In questo quadro, le valli da pesca e i dossi artificiali presenti nella laguna assumono un peso crescente nel garantire aree adatte alla nidificazione, purché siano mantenuti attraverso una gestione mirata dei livelli idrici e dei sedimenti legati alle ordinarie attività svolte nelle valli.

Il contributo delle università e il carbonio blu

Per il partner di progetto Conisma, consorzio che riunisce numerose università italiane impegnate nella ricerca marina e ambientale, sono intervenute l’Università Ca’ Foscari Venezia con Alice Stocco e Pietro Gorgosalice e l’Università degli Studi di Palermo con Salvatrice Vizzini.

I ricercatori di Ca’ Foscari hanno approfondito il ruolo delle barene come aree di vivaio naturale, di aggregazione e di accrescimento per le specie ittiche di pregio. Hanno inoltre richiamato il valore della conoscenza ecologica locale, intesa come integrazione tra ricerca scientifica sugli ecosistemi costieri e sapere pratico di chi vive la laguna ogni giorno, come pescatori e operatori locali.

L’Università di Palermo ha invece presentato i risultati di attività di ricerca sviluppate nella Laguna di Venezia e in aree costiere marine e zone umide di transizione e di acqua dolce di Croazia, Serbia e Grecia. Le indagini sono dedicate agli habitat vegetati lagunari e alla loro capacità di sequestrare il cosiddetto “carbonio blu”.

Queste ricerche puntano ad ampliare le conoscenze sul ruolo degli ecosistemi naturali nell’immagazzinamento del carbonio, mostrando come tutela e ripristino degli habitat lagunari possano contribuire sia al contrasto del cambiamento climatico sia alla conservazione delle aree essenziali per la crescita delle specie ittiche. Analisi analoghe sono state avviate anche nella Laguna di Marano e Grado.

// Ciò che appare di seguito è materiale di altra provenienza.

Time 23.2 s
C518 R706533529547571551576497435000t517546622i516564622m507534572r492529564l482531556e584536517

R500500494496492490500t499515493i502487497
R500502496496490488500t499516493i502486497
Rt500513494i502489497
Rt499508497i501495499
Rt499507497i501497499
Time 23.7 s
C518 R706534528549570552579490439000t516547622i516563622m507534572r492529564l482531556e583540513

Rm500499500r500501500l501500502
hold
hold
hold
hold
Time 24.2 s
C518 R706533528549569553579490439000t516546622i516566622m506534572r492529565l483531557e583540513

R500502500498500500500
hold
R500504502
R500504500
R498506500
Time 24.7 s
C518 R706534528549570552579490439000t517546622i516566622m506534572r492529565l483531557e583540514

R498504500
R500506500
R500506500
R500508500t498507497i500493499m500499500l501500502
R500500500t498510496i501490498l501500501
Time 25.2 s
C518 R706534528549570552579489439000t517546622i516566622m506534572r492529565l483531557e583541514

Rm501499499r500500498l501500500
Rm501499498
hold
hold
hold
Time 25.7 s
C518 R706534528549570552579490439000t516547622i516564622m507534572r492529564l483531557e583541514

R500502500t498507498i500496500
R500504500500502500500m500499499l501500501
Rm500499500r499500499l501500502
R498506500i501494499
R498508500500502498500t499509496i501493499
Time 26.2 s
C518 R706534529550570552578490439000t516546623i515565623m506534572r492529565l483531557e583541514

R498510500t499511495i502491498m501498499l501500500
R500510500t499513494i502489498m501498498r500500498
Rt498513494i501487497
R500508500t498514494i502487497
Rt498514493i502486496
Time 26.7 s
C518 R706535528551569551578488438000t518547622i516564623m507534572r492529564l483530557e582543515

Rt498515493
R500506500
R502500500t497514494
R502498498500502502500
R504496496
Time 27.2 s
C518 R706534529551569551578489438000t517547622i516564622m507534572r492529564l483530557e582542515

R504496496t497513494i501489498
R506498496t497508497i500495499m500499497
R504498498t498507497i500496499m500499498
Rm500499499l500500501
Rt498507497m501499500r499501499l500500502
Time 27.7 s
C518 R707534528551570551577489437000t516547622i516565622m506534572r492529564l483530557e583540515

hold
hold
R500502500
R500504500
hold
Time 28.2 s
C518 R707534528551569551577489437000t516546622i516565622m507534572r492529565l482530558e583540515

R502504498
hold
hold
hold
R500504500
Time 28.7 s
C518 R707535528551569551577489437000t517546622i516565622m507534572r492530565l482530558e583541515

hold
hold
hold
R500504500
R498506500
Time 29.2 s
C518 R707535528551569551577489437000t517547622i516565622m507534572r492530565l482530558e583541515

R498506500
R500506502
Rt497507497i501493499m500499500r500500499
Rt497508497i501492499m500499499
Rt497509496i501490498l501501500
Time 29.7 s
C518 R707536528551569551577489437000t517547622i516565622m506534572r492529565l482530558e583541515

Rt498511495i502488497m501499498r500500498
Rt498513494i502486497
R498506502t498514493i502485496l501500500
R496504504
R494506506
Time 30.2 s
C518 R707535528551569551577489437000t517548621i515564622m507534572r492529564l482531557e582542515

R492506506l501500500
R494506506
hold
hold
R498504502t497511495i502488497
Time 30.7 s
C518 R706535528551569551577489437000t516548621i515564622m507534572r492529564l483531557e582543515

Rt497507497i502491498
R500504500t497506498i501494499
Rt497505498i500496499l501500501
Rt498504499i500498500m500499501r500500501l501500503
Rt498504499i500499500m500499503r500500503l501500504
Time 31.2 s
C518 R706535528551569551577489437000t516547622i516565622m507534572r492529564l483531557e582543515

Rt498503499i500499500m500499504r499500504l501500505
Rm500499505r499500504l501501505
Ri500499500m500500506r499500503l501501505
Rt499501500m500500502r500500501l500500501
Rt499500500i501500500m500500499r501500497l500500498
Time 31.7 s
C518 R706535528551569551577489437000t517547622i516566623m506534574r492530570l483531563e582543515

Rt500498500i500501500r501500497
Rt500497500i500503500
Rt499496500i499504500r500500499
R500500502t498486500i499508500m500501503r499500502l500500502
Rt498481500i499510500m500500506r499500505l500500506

Le prospettive indicate al workshop

A chiudere il workshop è stato il professor Fontolan, che ha richiamato le prospettive future per la gestione delle barene e per la conservazione degli ecosistemi lagunari. Durante l’incontro è stata evidenziata la necessità di rafforzare il monitoraggio ambientale e di sostenere anche economicamente i gestori delle valli da pesca, riconoscendone il ruolo nella tutela della biodiversità e nella resilienza degli ambienti costieri.